Their unstructured approach to nailing down parental rights was a big mistake, said Patricia Strowbridge, an Orlando adoption attorney who also handles as many as two dozen surrogacy cases a year.
"There's almost a limitless ability for people to get themselves into a legal quagmire," she said. "When people start dealing with creating children in their own sort of creative ways, they're going to wind up with huge legal problems because parental rights are very difficult to assess in this situation."
She said Eckard has the stronger case.
Smoking leads to breakup
The relationship between the Lamitinas and Eckard began to come apart about two months after Eckard got pregnant. In mid-October, Eckard and her family visited SeaWorld and stayed overnight with the Lamitinas, according to the couple.
While she was there, Gwyn Lamitina caught Eckard smoking a cigarette, something outlawed by the contract, she said.
After a series of discussions that turned increasingly hostile, the Lamitinas cut off their monthly payments to Eckard, saying they would pay only after the baby was born, they said.
Tom Lamitina accused Eckard of switching his sperm with someone else's.
That's about the time Eckard hired an attorney, insisted on DNA testing and pressed Tom Lamitina to renegotiate their contract, Tom Lamitina said.
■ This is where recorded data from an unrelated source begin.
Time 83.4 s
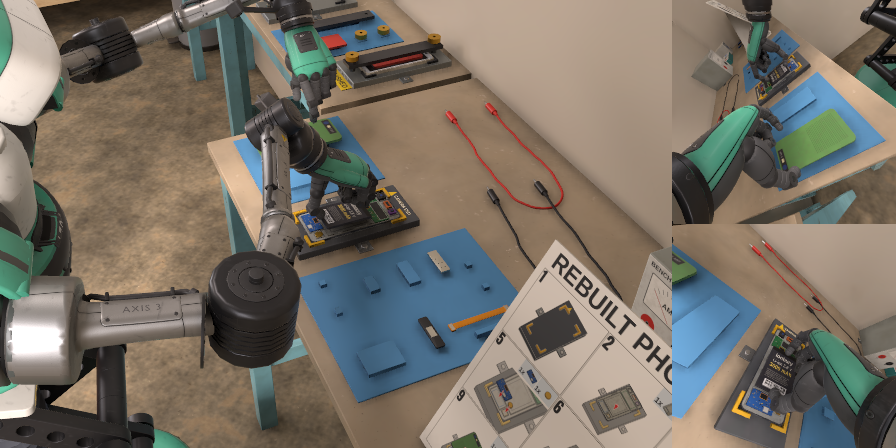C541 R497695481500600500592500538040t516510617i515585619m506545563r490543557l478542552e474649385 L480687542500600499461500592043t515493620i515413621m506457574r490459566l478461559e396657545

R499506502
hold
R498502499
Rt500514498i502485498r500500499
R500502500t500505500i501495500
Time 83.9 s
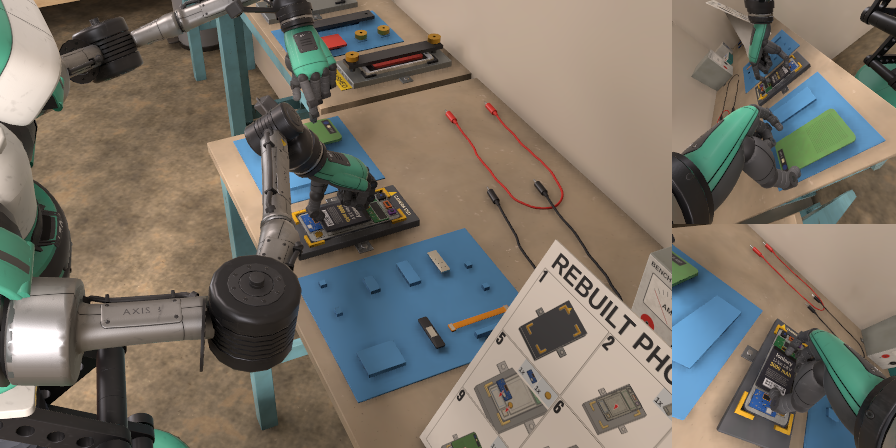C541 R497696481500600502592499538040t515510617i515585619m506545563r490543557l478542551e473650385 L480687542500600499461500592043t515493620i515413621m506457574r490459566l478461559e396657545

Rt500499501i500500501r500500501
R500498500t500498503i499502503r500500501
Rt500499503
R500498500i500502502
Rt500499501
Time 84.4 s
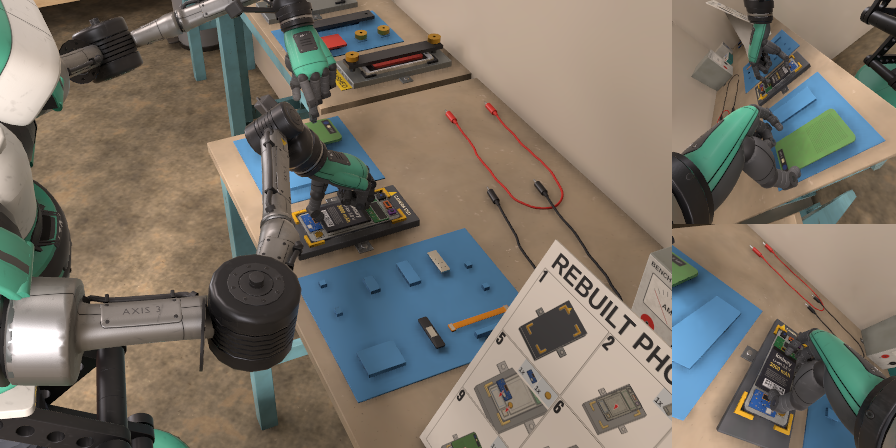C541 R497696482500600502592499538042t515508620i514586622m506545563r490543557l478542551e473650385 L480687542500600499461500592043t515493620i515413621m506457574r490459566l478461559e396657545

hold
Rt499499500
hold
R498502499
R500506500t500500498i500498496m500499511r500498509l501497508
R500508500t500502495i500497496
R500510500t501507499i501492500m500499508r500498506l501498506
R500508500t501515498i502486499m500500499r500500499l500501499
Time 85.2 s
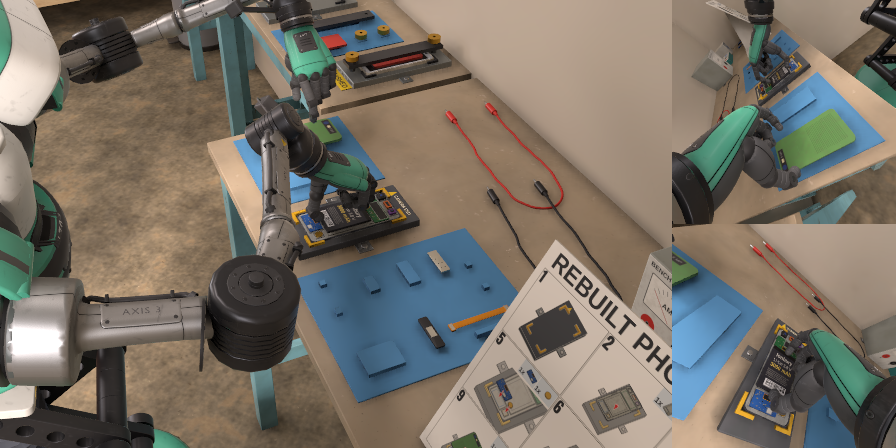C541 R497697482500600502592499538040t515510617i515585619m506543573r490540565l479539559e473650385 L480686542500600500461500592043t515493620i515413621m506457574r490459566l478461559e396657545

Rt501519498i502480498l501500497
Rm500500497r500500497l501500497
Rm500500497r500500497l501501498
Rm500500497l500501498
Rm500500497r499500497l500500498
The DNA tests proved the baby was his, but there was no new contract.
Lawsuit follows birth
Baby Emma was born May 9. Two weeks later, Eckard sued Lamitina, asking for custody and child-support payments.
"We're asking for sole custody," said Hampton, her attorney.
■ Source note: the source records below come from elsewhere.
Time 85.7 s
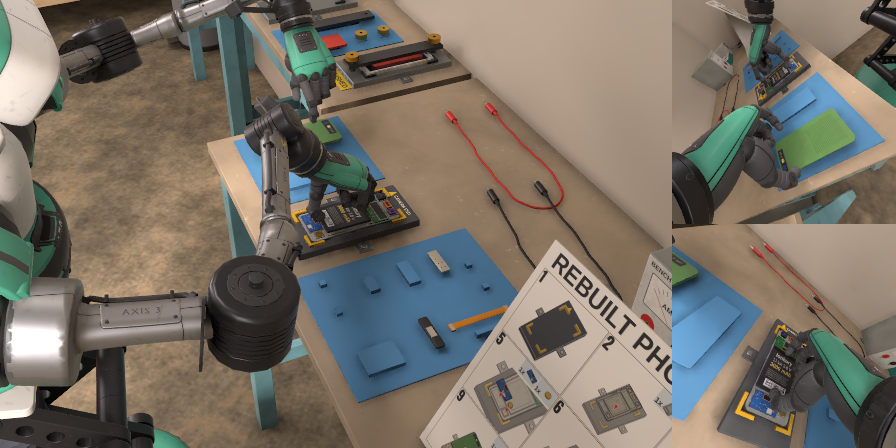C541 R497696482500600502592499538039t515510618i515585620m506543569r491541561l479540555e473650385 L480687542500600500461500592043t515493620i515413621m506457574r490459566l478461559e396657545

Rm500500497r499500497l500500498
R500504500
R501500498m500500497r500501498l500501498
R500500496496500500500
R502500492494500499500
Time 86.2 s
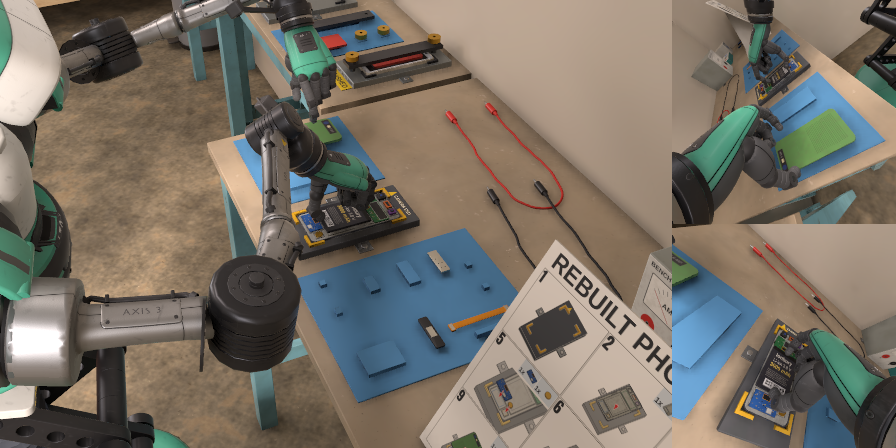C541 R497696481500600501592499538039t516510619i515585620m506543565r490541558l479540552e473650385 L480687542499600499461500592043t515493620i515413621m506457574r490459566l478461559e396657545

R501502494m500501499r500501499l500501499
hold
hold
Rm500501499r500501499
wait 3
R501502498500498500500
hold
"We don't even want him to have any kind of visitation."
Tom Lamitina is bitter about the whole thing.
"I just felt that I was robbed," he said.
Circuit Judge W. Gregg McCaulie in Jacksonville could rule on where BabyEmma should live as early as this week.
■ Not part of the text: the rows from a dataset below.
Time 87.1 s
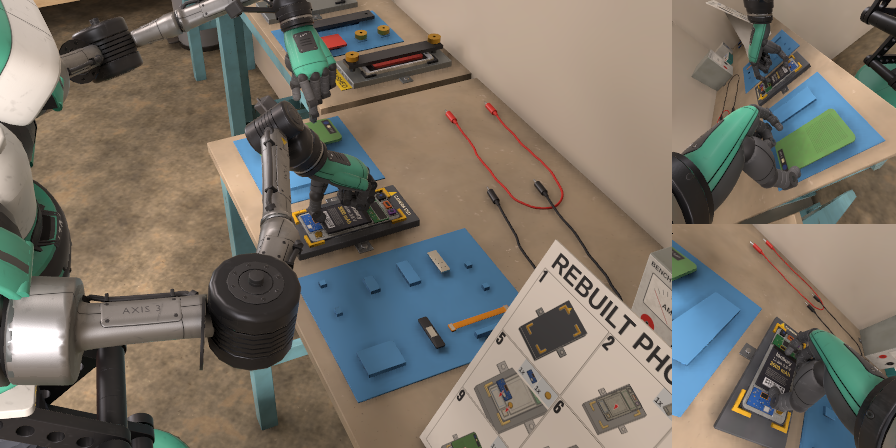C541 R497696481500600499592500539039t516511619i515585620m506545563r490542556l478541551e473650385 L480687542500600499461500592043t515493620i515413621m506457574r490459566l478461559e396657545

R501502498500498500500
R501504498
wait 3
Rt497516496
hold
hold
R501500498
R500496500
Rene Stutzman can be reached at email@example.com or 407-324-7294.
Copyright © 2007, Orlando Sentinel
Monday, September 17, 2007
Orlanda Surrogacy and the Fight For Custody
This case represents the importance of having a legal contract in place prior to the medical procedure taking place, especially crucial in a traditional surrogacy case where the carrier is genetically linked to the child she gives birth to. When I am consulting with clients seeking a traditional surrogate, a woman who donates her eggs, as well as carries the child for the couple, I advise them of how critical it is to have the legal contract in place prior to the start of any insemination, whether at home or adminstered by a liscensed physician. In fact, after our consult, most couples feel traditional surrogacy is not worth the risk, and they choose to work with a separate egg donor and gestational carrier.